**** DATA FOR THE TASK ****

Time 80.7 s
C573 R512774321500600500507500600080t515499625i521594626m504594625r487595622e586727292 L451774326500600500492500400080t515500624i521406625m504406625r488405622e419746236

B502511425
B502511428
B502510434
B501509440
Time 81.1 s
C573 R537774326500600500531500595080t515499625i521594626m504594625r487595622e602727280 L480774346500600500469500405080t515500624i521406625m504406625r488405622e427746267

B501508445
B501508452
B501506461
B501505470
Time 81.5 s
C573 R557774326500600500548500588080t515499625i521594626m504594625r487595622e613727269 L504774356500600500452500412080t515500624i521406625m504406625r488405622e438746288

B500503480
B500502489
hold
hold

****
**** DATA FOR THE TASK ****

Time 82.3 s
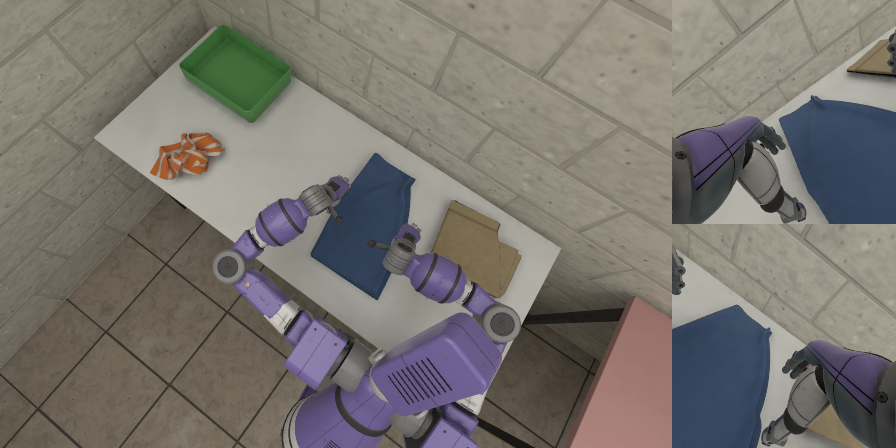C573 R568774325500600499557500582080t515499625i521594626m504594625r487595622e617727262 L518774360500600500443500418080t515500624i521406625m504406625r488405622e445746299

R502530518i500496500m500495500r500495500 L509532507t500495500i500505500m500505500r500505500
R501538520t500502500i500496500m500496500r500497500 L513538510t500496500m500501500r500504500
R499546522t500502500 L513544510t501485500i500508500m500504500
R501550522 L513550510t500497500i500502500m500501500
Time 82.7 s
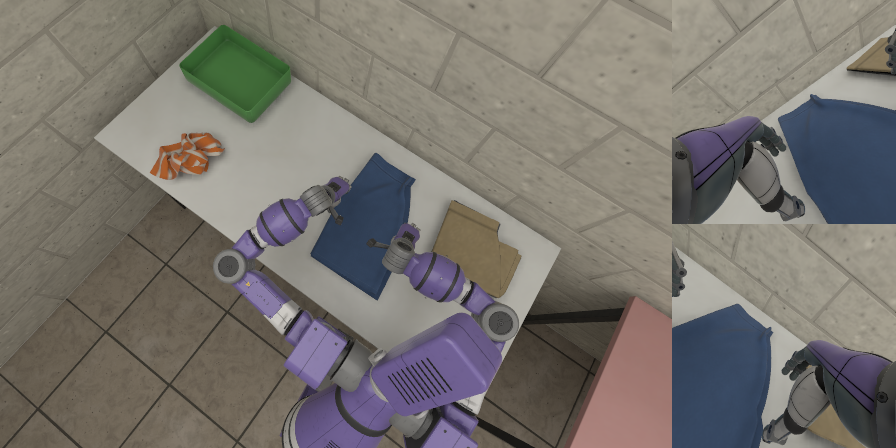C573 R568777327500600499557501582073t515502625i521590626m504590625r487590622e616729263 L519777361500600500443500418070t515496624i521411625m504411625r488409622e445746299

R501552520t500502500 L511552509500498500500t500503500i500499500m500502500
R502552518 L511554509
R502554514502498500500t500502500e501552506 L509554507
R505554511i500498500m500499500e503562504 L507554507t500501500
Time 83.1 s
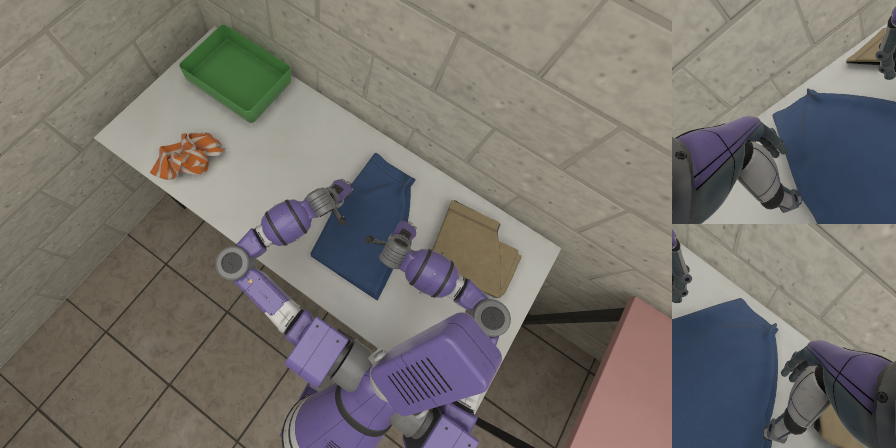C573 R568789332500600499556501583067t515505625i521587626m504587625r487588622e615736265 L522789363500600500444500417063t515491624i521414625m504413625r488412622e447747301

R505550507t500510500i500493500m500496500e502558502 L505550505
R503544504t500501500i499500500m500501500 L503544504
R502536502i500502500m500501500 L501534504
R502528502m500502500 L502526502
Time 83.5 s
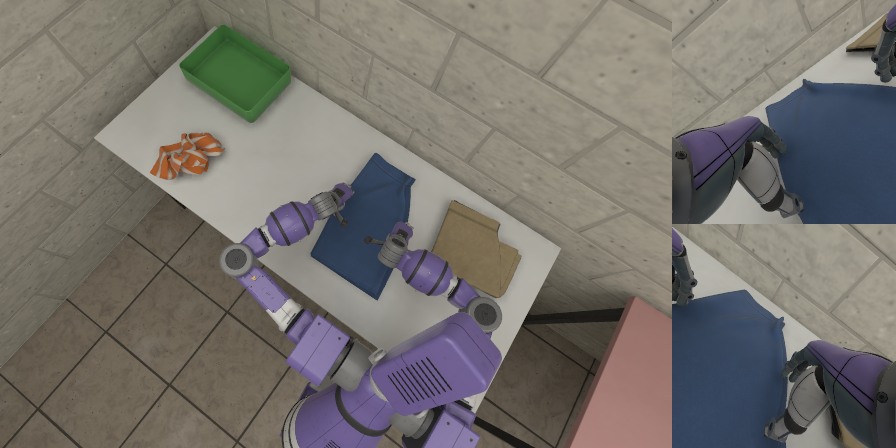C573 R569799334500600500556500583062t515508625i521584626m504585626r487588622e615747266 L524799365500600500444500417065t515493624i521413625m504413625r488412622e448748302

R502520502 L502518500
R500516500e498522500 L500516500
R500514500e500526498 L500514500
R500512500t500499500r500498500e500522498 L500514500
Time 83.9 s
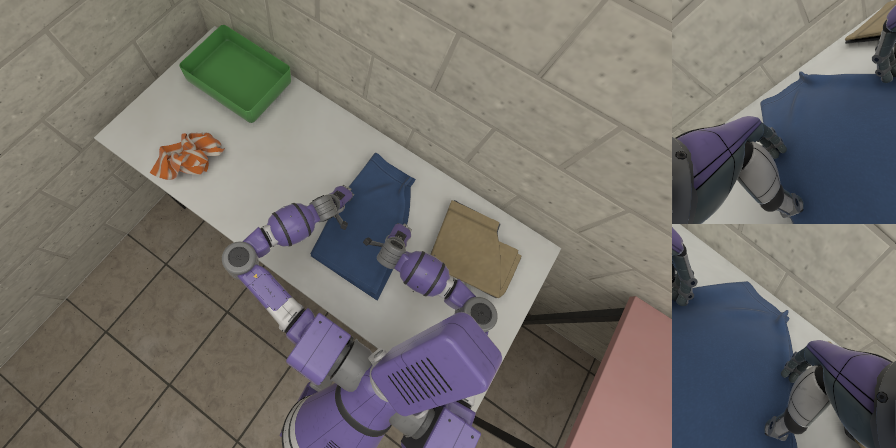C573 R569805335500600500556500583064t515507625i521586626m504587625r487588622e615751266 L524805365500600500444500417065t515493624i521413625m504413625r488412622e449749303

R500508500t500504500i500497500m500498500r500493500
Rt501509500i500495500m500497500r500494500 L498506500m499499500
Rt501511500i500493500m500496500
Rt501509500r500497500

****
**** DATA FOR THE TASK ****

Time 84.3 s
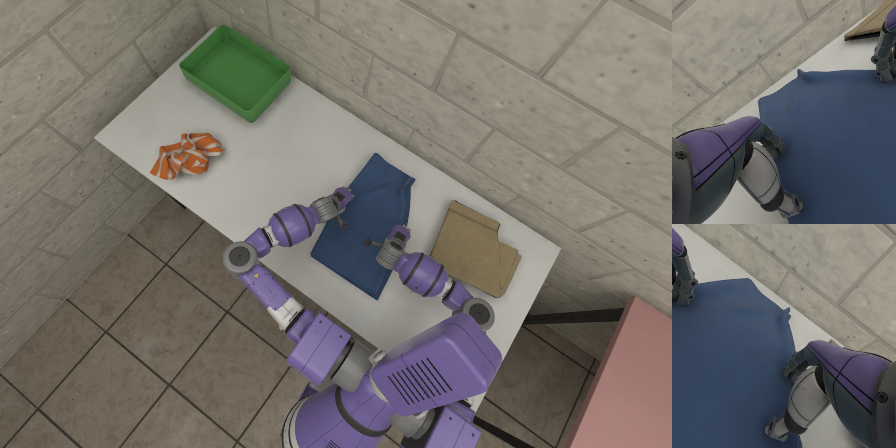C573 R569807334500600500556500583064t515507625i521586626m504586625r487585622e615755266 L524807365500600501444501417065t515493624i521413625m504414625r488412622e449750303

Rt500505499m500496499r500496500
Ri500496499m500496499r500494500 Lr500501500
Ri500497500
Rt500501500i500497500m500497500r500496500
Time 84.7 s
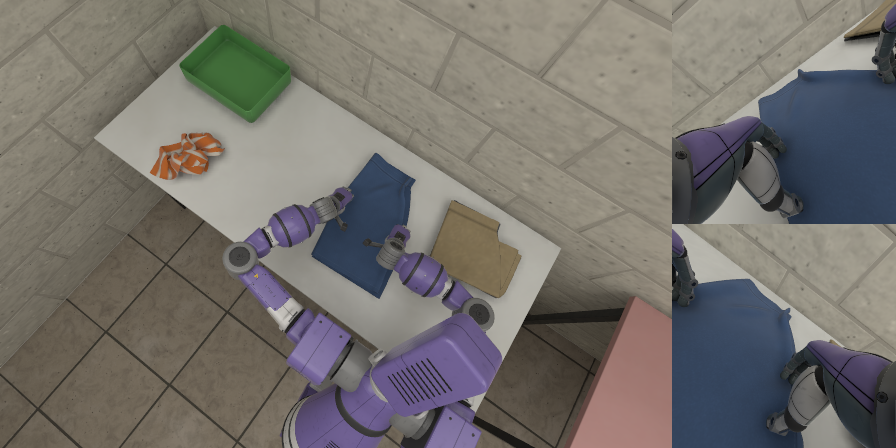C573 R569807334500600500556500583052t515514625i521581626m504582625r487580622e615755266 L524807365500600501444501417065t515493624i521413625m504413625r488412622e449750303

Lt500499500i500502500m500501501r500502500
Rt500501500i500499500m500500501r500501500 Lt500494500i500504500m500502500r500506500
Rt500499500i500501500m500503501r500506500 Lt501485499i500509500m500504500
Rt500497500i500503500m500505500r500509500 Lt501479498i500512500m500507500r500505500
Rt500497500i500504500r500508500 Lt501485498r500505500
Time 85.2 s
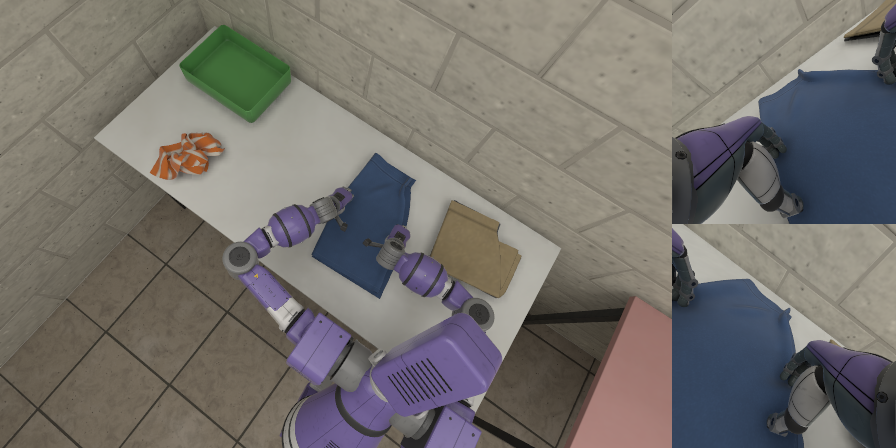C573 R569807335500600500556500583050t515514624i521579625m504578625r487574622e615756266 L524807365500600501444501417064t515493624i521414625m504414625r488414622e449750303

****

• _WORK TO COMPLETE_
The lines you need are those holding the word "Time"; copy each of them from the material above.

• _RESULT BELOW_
Time 80.7 s
Time 81.1 s
Time 81.5 s
Time 82.3 s
Time 82.7 s
Time 83.1 s
Time 83.5 s
Time 83.9 s
Time 84.3 s
Time 84.7 s
Time 85.2 s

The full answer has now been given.